We use the drug-related networks constructed by previous research,¹⁰ to obtain the drug features and predict the drug-disease associations. Specifically, we use the drug-drug associations network, drug-protein associations network, drug-side effect associations network, and six drug similarity networks obtained from different omics data to obtain drug features. The known drug-disease interactions are used for the final association prediction. The type of all drug similarity networks and the numbers of all drugs, proteins, side effects, diseases, and associations are listed in Table 2. Specific construction details can be found in the supplemental experimental procedures.

Table 2.

Materials of networks

Node types	Numbers	Edge types	Numbers/Types
Drugs	1,519	drug-drug	290,836
Proteins	1,025	drug-protein	6,744
Side effects	12,904	drug-side effect	382,041
Diseases	1,229	drug-disease	6,677
		drug-drug similarities	chemical similarities, therapeutic similarities, drugs' target sequence similarities, gene ontology (GO) biological process, GO cellular component, and GO molecular function

For the embedding features of disease obtained through text mining, we directly use the pre-trained parameters of the BioBERT model.²⁷ The text corpora used in the training process of the model includes: (1) English Wikipedia, (2) BooksCorpus, (3) PubMed Abstracts, and (4) PMC Full-text articles.

Methods

Obtain drug features based on a heterogeneous network

To better utilize nine multiple drug-related associations networks to capture the features information of the drug, we first obtain the positive pointwise mutual information (PPMI) matrix of the drugs in each association network. Then, we use the SNF to fuse these PPMI matrices obtained from multiple networks. Finally, we use SAE to obtain a high-quality representation of the drug features (Figure 1A).

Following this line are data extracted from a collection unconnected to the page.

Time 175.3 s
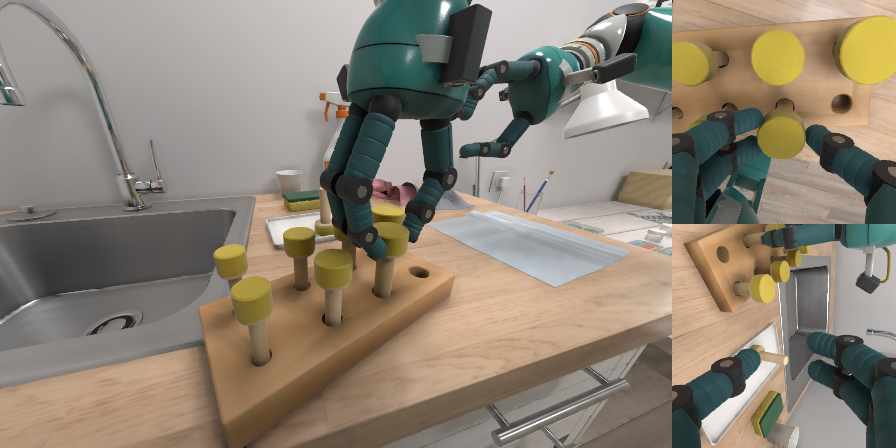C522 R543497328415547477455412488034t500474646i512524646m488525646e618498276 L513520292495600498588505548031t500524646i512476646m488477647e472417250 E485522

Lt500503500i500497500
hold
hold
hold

We randomly sort the vertices in a given drug-related associations network. As to the ith vertex, assume that there is a transition matrix $T$ that obtains the transition probabilities between vertices. $p_r$ is denoted as a row of vectors, and the j-th entry represents the probability of reaching the jth vertex after transferring $r$ steps. The $p_0$ is the initial one-hot vector with the ith vertex value is 1, and all other values are 0. We can learn the probability of transitions between vertices iteratively. In each iteration process, the random surfing process will continue with probability of $\alpha$, and there is a $1-\alpha$ probability to return to the original vertex and restart this process. The recurrence relation could be described as follows:

$$p_r=\alpha p_{r-1}T+\left(1-\alpha \right)p_0.$$ (Equation 1)

By performing the above process on each node, a probabilistic co-occurrence (PCO) matrix can be obtained. After yielding the PCO matrix, we calculate a shifted PPMI matrix.⁵⁹ The PPMI matrix-specific calculation method is as follows:

$$PPMI=\text{max}(\log \frac{P\left(i,j\right)\times {\sum }_i^{N_d}{\sum }_j^{N_P}P\left(i,j\right)}{{\sum }_i^{N_d}P\left(i,j\right)\times {\sum }_j^{N_P}P\left(i,j\right)},0),$$ (Equation 2)

where $P$ represents the original PCO matrix, and $N_d$ and $N_P$ represent the serial numbers of rows and columns, respectively. The process occurs as a pre-processing and the random surfing-based representation is mitigating the sparsity of some individual network types.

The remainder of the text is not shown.